Myra homurdandı. “Macie bugünün geleceğini biliyordu. Artık hayatımızdan çıkacak olması umurumda değil. Ailemin bir parçası olacağına inanamıyorum. Hep olmak istediğimiz kız kardeşler olacağız. Ve Drake seni eşi olarak tanıttığında, kimse gelecekteki Luna’ya dokunmaya cesaret edemeyecek.”
Onu itip kapıya doğru yöneldim. “Anlamıyorsun Myra. Bunu yapamam. İçimde yok bir kere. Kurdum yıllardır kendini göstermedi. Benim gibi biri bir sürüye nasıl liderlik edebilir? Drake’in güçlü birine ihtiyacı var, bu zayıf, acınası kıza değil.”
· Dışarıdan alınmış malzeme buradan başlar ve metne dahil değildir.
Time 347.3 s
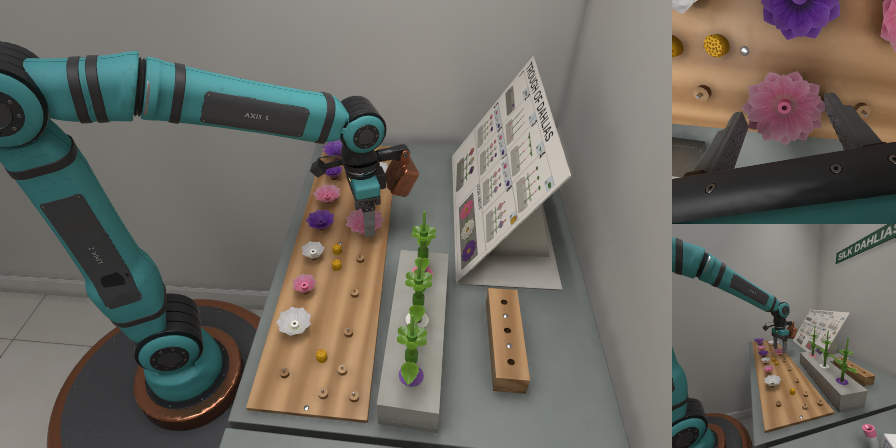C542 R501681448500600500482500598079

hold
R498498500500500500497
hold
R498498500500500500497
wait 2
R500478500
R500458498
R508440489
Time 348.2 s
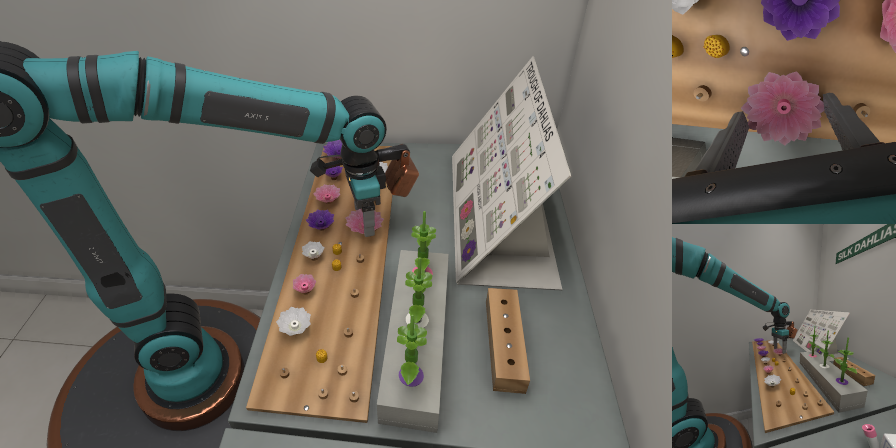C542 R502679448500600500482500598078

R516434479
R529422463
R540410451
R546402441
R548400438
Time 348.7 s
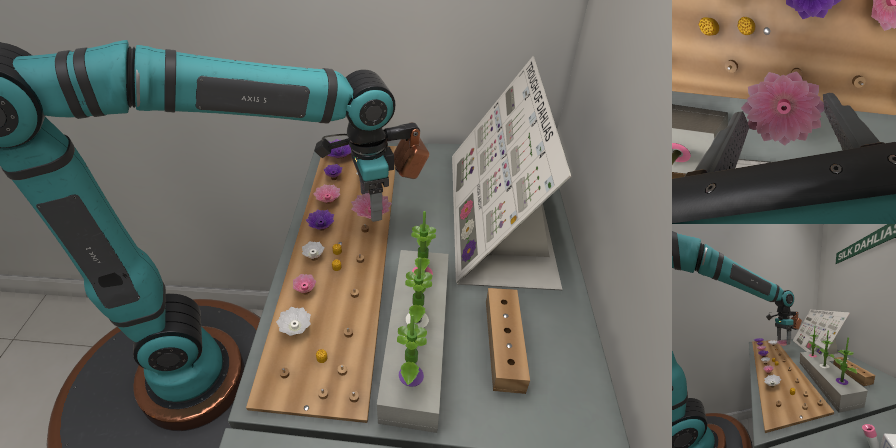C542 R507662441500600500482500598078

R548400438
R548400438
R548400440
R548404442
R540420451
Kapıyı açtım ve koridoru taradım. Temiz olduğunu görünce dolabıma dönüp sırt çantamı aldım. Myra beni sınıfa doğru takip ederken, bakışlara ve fısıltılara aldırmadan her zamanki yerimize oturduk. Öğretmen ileri düzey kimya dersine başlamıştı ama kurdum kafamın içinde volta atıyor, konsantre olmamı zorlaştırıyordu.
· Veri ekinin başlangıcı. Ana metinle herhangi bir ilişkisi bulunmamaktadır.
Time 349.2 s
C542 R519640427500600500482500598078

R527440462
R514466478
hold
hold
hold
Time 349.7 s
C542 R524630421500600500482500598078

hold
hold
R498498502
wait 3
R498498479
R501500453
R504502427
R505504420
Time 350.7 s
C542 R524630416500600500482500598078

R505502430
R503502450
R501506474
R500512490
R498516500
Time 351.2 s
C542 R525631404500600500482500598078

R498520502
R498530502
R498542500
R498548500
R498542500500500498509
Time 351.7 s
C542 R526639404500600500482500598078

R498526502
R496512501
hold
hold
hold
Biraz sakin olur musun? Üniversiteye girmek için bu dersi geçmem gerekiyor, dedim. Kaşlarım öfkeyle çatılmıştı.
Gözlerini bir kez daha bana çevirerek yere uzandı. Eşimizi buldun. Ne yapmam gerekiyor? Öylece uzanıp kendine gelmeni mi bekleyeyim? Kokumuzu aldığında korkmuş bir tavşan gibi kaçtın. Şimdi bizi bulana kadar peşimizde olacak. Bununla yüzleşmelisin, sen bu sürünün gelecekteki Luna’sısın.
Birden öğretmenin sesi beni gerçeğe geri döndürdü. “Addy,” dedi. “Soruya cevap verir misin lütfen?”
Boğazımı temizledim. Doğru cevabı verebilmem için kurdum kaçırdığım soruyu kafamda tekrarlıyordu.